Это "когда-нибудь" пока так и не наступило...

РГ: Возможен ли сегодня писатель масштаба Достоевского? Если да - то какие задачи он должен ставить перед собой?

Л.Сараскина: Писатель масштаба Достоевского - это из разряда колоссальных космических событий. Появление Достоевского на пространстве русской литературы никем не прогнозировалось; его масштаб не был признан на родине при жизни. Вспомним грубую ошибку Н. А. Некрасова, редактора "Современника", который по поводу "Села Степанчикова" высказался столь жестко, что другого мог бы просто сбить с ног: "Достоевский вышел весь. Ему не написать ничего больше". Но Федор Михайлович устоял и тогда, и позже; и теперь его "конца" ждут только графоманы, укушенные змеей литературного честолюбия, и отдельно взятые экспроприаторы чужой собственности, которые больше всего на свете боятся пересмотра итогов приватизации. Мне кажется, что хотеть стать "новым Достоевским" - задача бессмысленная: ведь и Достоевский не стал играть предложенную ему роль "нового Гоголя", за что и был изгнан из кружка Белинского. Но именно Белинский увидел в авторе "Бедных людей" человека, который проник в тайну искусства. "Вот служение художника истине! Вам правда открыта и возвещена как художнику, досталась как дар, цените же ваш дар и оставайтесь верным, и будете великим писателем!"

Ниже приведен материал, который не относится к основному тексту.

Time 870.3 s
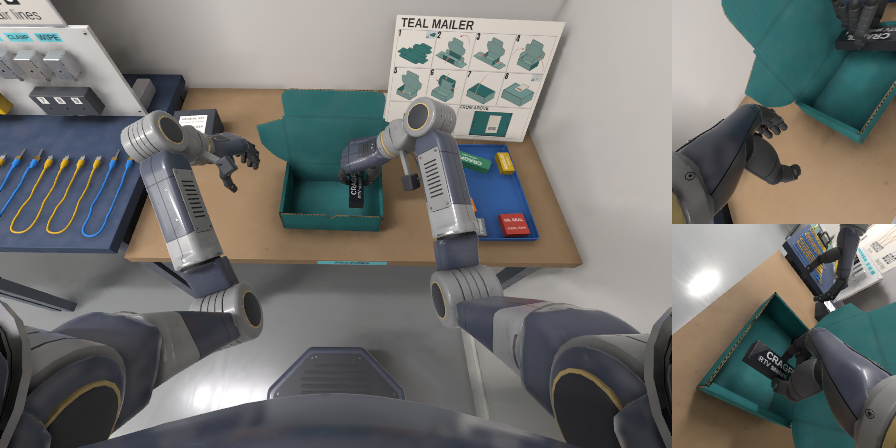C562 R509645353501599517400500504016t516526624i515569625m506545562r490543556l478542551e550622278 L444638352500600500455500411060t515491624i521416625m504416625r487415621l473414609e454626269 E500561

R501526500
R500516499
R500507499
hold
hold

Служить истине, быть открытым для правды, ценить свой дар и пребывать верным ему до смертного часа - такой рецепт предлагал великий критик. Наше время более чем когда-либо способствует появлению большого таланта: опять "недоделанные" реформы, третья за столетие смена уклада, тектонические сдвиги в сознании людей, поединок исторических оценок и смыслов, огромный дефицит правды, неутоленная жажда справедливости. Ни один из "проклятых вопросов" так и не решен. Значит, писателю, который не зависит от моды, не боится собственного и чужого мнения, не ждет наград за свое направление, - карты в руки...

РГ: Кто будет героем вашей следующей книги?

Л.Сараскина: Еще не остыл и не исчерпался мой интерес к Достоевскому и Солженицыну. Не так-то легко уйти от них к другим, следующим. И, честно говоря, пока не хочется.